Suh's 2014 paper takes a different route. Rather than fixing one matrix and analyzing the worst case, it models the matrix as a stochastic source observed through an erasure channel, and asks an information-theoretic question: how many entries does a single observation resolve, on average? The answer is a quantity called the completion capacity, and it fixes the minimum number of observations required for reliable reconstruction. This post explains that framework, presents a computational implementation that verifies its predictions, and develops several extensions. The implementation, the report, and all figures are available in the project repository; the underlying paper is arXiv:1402.4225.
1.The completion capacity
Consider a matrix whose $n$ columns are independent and identically distributed draws of a column law $(X_1, \dots, X_k)$, with each entry revealed independently with probability $p$ and erased otherwise. Suh's completion capacity for this i.i.d.-column model is
the ratio of the summed marginal entropies of a single column to its joint entropy. It is the average number of matrix entries that one observation resolves. The minimum number of observed entries needed for reliable reconstruction is $m = kn / C$, equivalently the erasure channel must satisfy $p \ge 1/C$. All quantities are in bits.
The derivation is a counting argument. Over $n$ columns, an erasure channel at rate $p$ delivers $\sum_\ell I(X_\ell; Y_\ell) = p\,nS$ bits, where $S = \sum_\ell H(X_\ell)$, and this must cover the $n\,H(X_1, \dots, X_k)$ bits of source entropy; hence $p \ge 1/C$ and $m \ge kn/C$. The achievability direction adapts the Slepian–Wolf random-binning argument to the erasure setting.
2.Reading the capacity through redundancy
A short rewrite makes the framework transparent. Define the total correlation (multi-information)
$$ \mathrm{TC} = \sum_\ell H(X_\ell) - H(X_1, \dots, X_k) \ge 0, \qquad \text{so} \qquad C = \frac{S}{S - \mathrm{TC}}. $$The capacity is monotone increasing in the redundancy $\mathrm{TC}$. With no redundancy ($\mathrm{TC} = 0$, independent rows) the capacity is $C = 1$: one observation resolves exactly one entry. As the rows become a deterministic function of a few of them, $\mathrm{TC} \to S$ and $C \to \infty$. The whole theory is an elaboration of this single monotonicity. Everything that follows is a way of computing $\mathrm{TC}$ for a particular matrix model.
3.Exact discrete cases
Four discrete column laws have closed-form capacities, each reproduced to machine precision by the implementation.

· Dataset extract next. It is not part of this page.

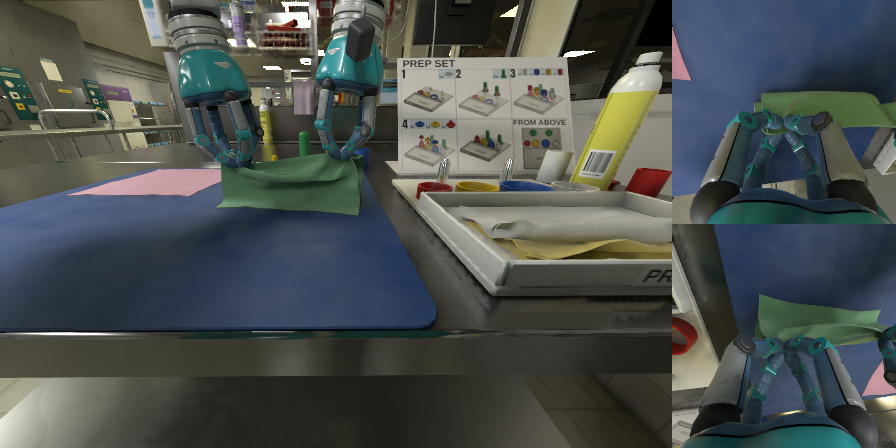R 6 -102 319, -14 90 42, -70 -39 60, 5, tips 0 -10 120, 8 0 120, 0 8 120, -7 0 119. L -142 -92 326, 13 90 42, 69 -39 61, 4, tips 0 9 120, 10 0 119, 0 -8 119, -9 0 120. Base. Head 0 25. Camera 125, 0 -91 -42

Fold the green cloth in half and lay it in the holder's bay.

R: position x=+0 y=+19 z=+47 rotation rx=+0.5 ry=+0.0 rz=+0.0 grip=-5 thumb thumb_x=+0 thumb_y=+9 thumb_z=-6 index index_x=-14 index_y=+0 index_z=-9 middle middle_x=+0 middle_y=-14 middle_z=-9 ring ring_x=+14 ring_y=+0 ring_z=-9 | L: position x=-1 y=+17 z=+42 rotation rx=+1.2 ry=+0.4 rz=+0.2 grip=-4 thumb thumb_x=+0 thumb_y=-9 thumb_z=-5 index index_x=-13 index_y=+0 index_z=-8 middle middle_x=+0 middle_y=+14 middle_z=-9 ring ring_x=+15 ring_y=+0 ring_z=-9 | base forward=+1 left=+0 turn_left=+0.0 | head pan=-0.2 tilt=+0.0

| Model | Column law | Capacity |
|---|---|---|
| Independent | $\prod_\ell p(x_\ell)$ | $C = 1$ |
| Identical rows | $X_1 = \dots = X_k$ | $C = k$ |
| Linear code | $X = Gu,\ u \sim \mathrm{Unif}(\mathrm{GF}(2)^r)$ | $C = k/r$ |
| Common bit + noise | $X_\ell = B \oplus Z_\ell,\ Z_\ell \sim \mathrm{Bern}(q)$ | $k \to 1$ as $q: 0 \to \tfrac12$ |
The linear-code row is the discrete analogue of a rank-$r$ matrix. If $G$ is $k \times r$ over $\mathrm{GF}(2)$ with full column rank and no zero row, every marginal is uniform so $S = k$, while the column takes $2^r$ equally likely values so $H(X_1, \dots, X_k) = r$; hence $C = k/r$ and $m_{\min} = rn$, exactly the degrees-of-freedom count of a rank-$r$ object.
The common-bit model is the instructive contrast. All rows share a latent bit $B$, observed through independent $\mathrm{Bern}(q)$ noise. The marginals stay uniform so $S = k$, and the capacity slides from $k$ at $q = 0$ down to $1$ at $q = \tfrac12$. The redundancy here is noisy: for any $q \in (0, \tfrac12)$ exact completion is impossible even though $C > 1$, because the shared information is not a deterministic function of the observations.
4.Gaussian and covariance models
For a Gaussian column $X \sim \mathcal{N}(0, \Sigma)$ the direct plug-in into the capacity formula uses differential entropies, but differential entropy is scale dependent and the ratio diverges as $\det\Sigma \to 0$. The operational object quantizes each coordinate to a grid of width $\Delta$. A principal direction with eigenvalue $\lambda$ contributes $\max\!\big(0,\ \tfrac12\log_2(2\pi e \lambda) - \log_2\Delta\big)$ bits, so directions whose spread $\sqrt{\lambda}$ falls below the resolution $\Delta$ are frozen and carry nothing. As $\Delta \to 0$, a full-rank $\Sigma$ gives $C \to 1$, while an exactly rank-$r$ $\Sigma$ gives $C \to k/r$.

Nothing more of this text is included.